Panel Paper: Examining Inequities in Teacher Pension Wealth

Friday, November 13, 2015 : 9:10 AM
Pearson II (Hyatt Regency Miami)

*Names in bold indicate Presenter

James Shuls, University of Missouri, St. Louis
Much has been made about the features imbedded in defined-benefit pension systems for teachers. These retirement plans pull individuals to a predetermined retirement age and then push them out afterwards due to a sudden spike and then a sharp decline in pension wealth. These systems also transfer pension wealth from individuals who retire early to individuals who remain in the system until full-retirement. These features are possible in defined-benefit plans because contributions are not tied to pension wealth. Instead, pension wealth is computed based on a formula that takes into account years of service and final average salary.

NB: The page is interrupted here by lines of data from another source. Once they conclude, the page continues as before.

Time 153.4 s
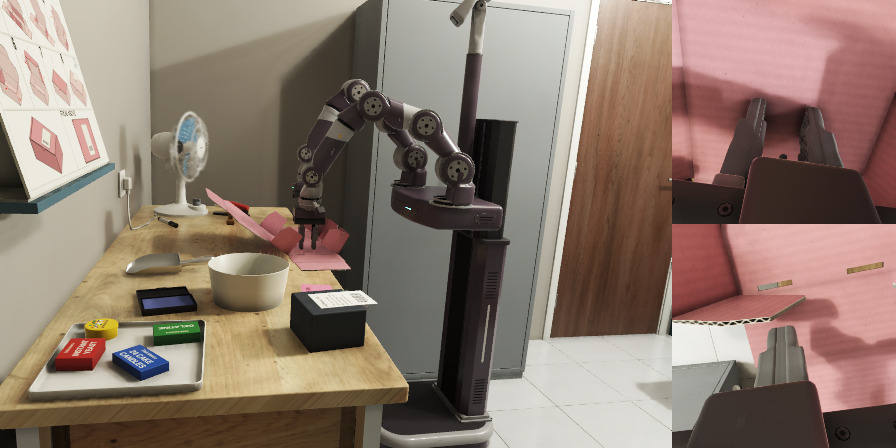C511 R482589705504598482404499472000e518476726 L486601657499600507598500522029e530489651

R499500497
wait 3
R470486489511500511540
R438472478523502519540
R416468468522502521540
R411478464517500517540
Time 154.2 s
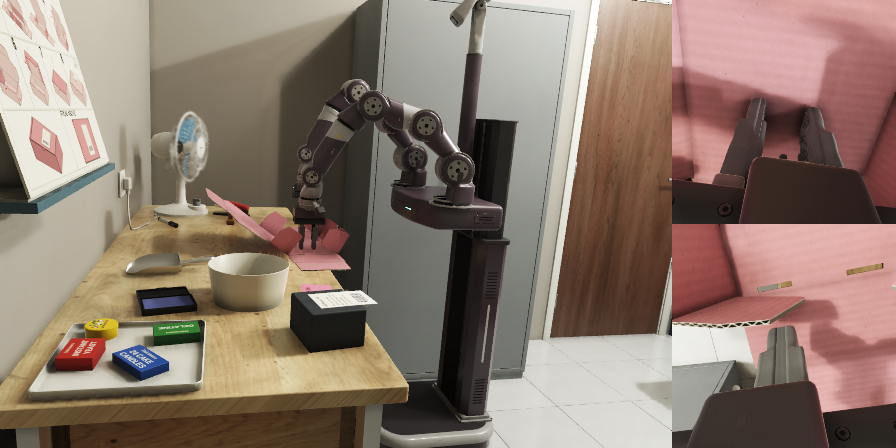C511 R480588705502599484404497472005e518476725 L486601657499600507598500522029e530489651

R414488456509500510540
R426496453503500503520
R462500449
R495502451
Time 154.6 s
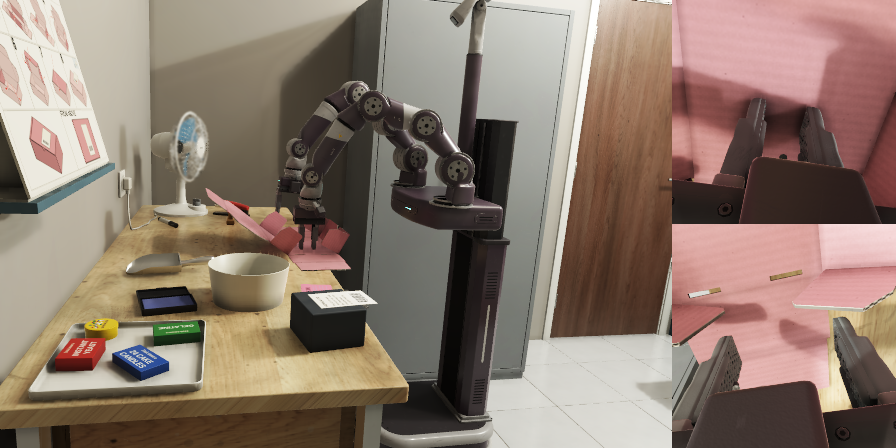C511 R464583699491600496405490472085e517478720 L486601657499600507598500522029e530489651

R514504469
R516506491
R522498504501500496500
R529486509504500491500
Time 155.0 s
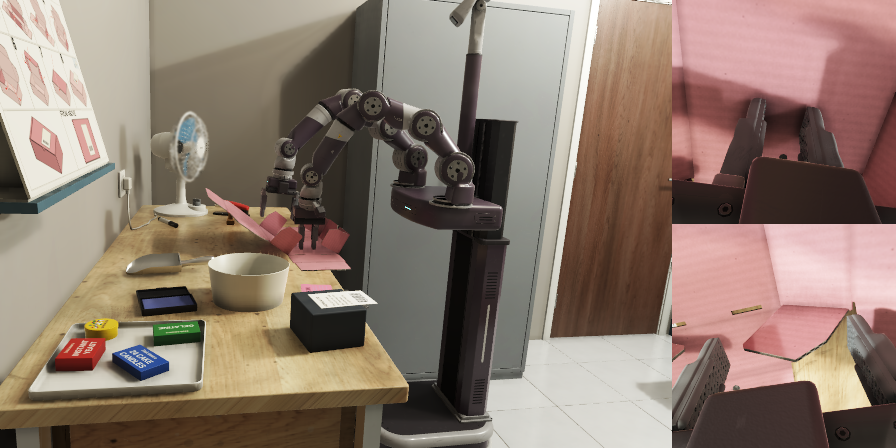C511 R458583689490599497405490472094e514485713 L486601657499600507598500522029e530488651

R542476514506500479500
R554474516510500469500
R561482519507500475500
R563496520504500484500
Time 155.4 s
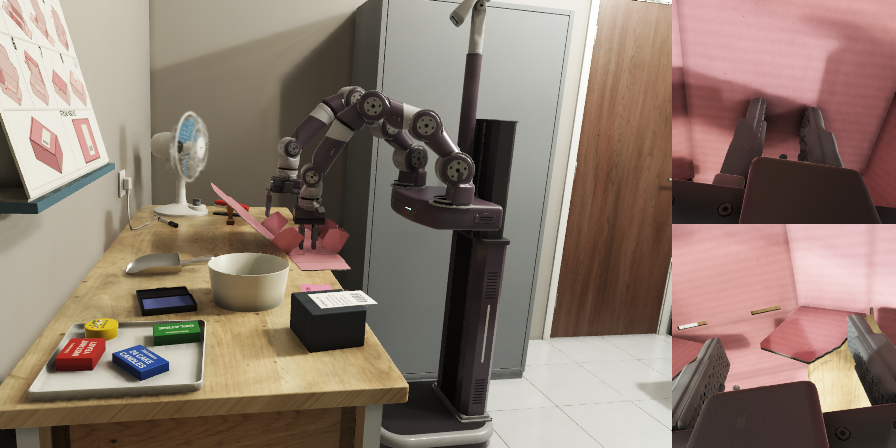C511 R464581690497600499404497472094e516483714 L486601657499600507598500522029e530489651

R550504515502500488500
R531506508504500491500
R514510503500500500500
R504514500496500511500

To date, no one has examined how the slope of teacher salary schedules can result in the transfer of pension wealth from teachers in one school to teachers in another. In this paper, the salary schedules of Missouri’s 500+ school districts are used to do just that.

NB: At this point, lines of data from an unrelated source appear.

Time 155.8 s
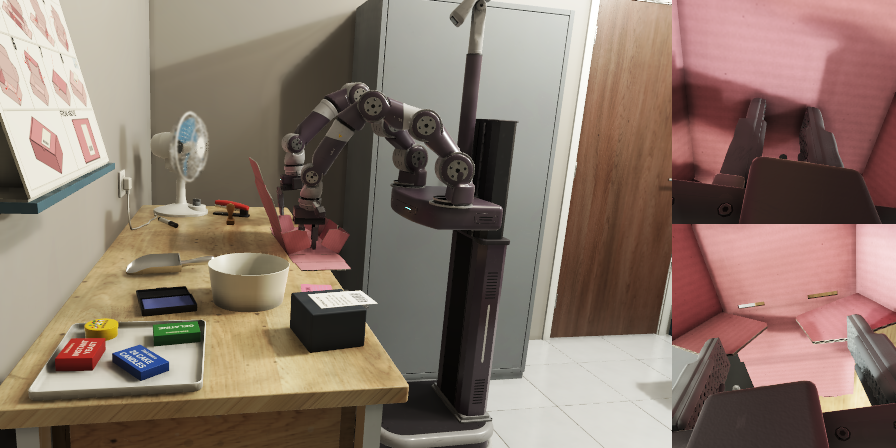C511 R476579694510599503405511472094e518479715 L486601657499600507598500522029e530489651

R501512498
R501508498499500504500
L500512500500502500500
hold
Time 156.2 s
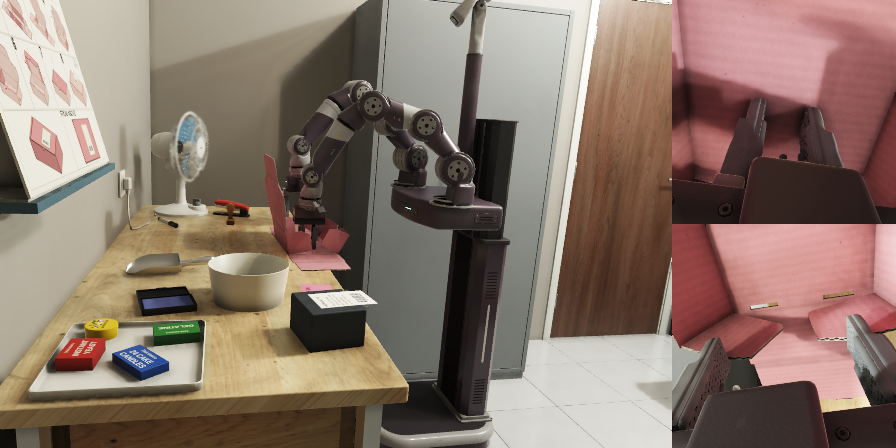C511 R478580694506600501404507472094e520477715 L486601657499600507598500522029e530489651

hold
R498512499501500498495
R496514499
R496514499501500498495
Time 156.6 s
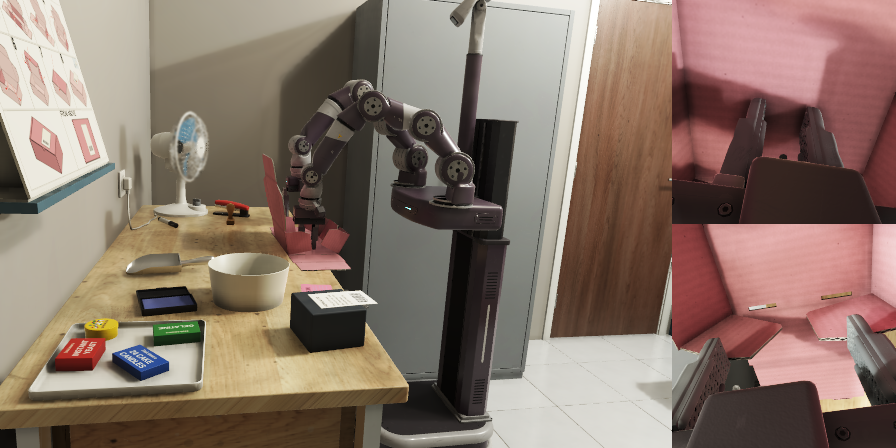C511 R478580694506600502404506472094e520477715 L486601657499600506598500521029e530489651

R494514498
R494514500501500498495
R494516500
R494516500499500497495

In Missouri, final average salary is the highest average from three consecutive years. This is typically a teacher’s last three years prior to retirement. There are significant differences in final average salaries between districts. Some of the differences are caused because some districts simply pay more at every step on the salary schedule. Other differences, however, come from the structure of the salary schedule. It is possible for two teachers to contribute the same amount to the pension system, but finish their career with different final average salaries because of the shape of their salary schedule.

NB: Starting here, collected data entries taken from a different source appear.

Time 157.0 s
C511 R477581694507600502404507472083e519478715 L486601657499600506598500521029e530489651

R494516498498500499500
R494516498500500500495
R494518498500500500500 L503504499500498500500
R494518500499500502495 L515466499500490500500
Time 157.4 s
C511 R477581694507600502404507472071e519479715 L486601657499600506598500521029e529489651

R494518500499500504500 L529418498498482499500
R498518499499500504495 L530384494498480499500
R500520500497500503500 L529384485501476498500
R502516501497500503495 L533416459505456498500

Using salary schedules from each district, I calculate the net present value of a teacher’s pension. Using the state’s standard contribution rate of 29 percent (14.4 percent from the individual and the school district) I estimate how much teachers in each school district will contribute to the retirement system over the course of their career. These figures, net present value of the contributions and the benefits, allow me to see which districts are getting disproportionately more or less from their pension due to the shape of their salary schedule. In other words, I can examine the transfer of wealth from some schools. This typically occurs when a district has relatively high salaries early in a teacher’s career, but flattens the schedule or freezes a teacher’s pay toward the end of her career.
Using descriptive data, provided by the Missouri Department of Elementary and Secondary Education, I examine how observable characteristics, such as the percent of students receiving free or reduced price lunches, percent minority students, and assessed property value per-pupil, among others, relate to the shape of a district’s salary schedule. Early estimates indicate that poorer school districts tend to flatten their salary schedule at the end of a teacher’s career. This means teachers in poor school districts tend to get disproportionately less than teachers in wealthier school districts. In other words, there is a transfer of pension wealth from teachers in poor school districts to teachers in wealthier school districts.